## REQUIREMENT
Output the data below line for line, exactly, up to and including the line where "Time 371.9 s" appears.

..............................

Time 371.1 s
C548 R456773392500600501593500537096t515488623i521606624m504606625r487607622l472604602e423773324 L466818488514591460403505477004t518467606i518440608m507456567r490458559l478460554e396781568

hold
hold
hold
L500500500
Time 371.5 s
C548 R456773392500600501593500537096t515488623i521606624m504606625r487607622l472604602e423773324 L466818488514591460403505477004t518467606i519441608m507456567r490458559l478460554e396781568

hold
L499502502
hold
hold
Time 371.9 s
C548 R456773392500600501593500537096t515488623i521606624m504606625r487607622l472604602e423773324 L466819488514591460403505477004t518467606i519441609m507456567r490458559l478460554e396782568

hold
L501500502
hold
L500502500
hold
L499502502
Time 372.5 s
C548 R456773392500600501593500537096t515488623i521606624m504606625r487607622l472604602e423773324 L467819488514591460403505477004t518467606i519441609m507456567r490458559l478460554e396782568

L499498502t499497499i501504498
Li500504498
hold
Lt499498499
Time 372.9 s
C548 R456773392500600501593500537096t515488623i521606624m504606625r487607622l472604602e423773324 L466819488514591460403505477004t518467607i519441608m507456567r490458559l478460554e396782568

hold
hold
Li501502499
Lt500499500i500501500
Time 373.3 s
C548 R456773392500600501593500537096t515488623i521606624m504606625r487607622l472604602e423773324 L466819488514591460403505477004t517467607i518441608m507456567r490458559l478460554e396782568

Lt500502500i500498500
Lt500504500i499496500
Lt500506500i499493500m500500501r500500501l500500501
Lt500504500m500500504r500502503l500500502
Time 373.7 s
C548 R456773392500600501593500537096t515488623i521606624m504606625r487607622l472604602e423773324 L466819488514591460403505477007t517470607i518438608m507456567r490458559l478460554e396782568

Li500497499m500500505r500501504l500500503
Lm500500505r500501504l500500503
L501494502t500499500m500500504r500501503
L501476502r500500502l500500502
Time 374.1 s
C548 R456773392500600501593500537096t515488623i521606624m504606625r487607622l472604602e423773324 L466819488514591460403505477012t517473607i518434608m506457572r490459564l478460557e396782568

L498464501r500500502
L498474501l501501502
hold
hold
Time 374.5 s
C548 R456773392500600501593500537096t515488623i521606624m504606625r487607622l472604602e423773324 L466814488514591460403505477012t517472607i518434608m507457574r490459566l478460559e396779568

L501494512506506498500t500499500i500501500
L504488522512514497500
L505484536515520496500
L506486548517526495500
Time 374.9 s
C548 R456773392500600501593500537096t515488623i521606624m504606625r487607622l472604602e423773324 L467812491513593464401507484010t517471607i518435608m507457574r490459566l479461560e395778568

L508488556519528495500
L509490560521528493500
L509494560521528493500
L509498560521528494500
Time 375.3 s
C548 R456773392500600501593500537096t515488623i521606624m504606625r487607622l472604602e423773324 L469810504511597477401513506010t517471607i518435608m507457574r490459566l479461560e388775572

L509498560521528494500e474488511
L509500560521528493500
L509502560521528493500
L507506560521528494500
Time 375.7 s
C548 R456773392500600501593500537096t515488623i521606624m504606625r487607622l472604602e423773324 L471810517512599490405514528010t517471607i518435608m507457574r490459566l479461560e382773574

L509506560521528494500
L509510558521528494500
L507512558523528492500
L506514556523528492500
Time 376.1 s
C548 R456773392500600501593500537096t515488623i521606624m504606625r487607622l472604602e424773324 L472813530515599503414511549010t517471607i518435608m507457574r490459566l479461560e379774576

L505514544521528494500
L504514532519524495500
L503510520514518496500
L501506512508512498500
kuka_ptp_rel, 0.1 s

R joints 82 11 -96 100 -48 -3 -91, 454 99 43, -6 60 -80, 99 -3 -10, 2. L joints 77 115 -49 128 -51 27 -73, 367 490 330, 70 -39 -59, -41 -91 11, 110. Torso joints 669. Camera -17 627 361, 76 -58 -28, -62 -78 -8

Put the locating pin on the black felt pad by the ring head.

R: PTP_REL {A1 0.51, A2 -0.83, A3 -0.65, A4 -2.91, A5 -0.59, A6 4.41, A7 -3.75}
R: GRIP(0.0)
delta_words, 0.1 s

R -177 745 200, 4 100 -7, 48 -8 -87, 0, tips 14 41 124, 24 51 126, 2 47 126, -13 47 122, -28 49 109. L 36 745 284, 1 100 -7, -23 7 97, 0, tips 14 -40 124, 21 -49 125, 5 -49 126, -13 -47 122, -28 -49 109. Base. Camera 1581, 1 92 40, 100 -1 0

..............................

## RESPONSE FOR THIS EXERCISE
Time 371.1 s
C548 R456773392500600501593500537096t515488623i521606624m504606625r487607622l472604602e423773324 L466818488514591460403505477004t518467606i518440608m507456567r490458559l478460554e396781568

hold
hold
hold
L500500500
Time 371.5 s
C548 R456773392500600501593500537096t515488623i521606624m504606625r487607622l472604602e423773324 L466818488514591460403505477004t518467606i519441608m507456567r490458559l478460554e396781568

hold
L499502502
hold
hold
Time 371.9 s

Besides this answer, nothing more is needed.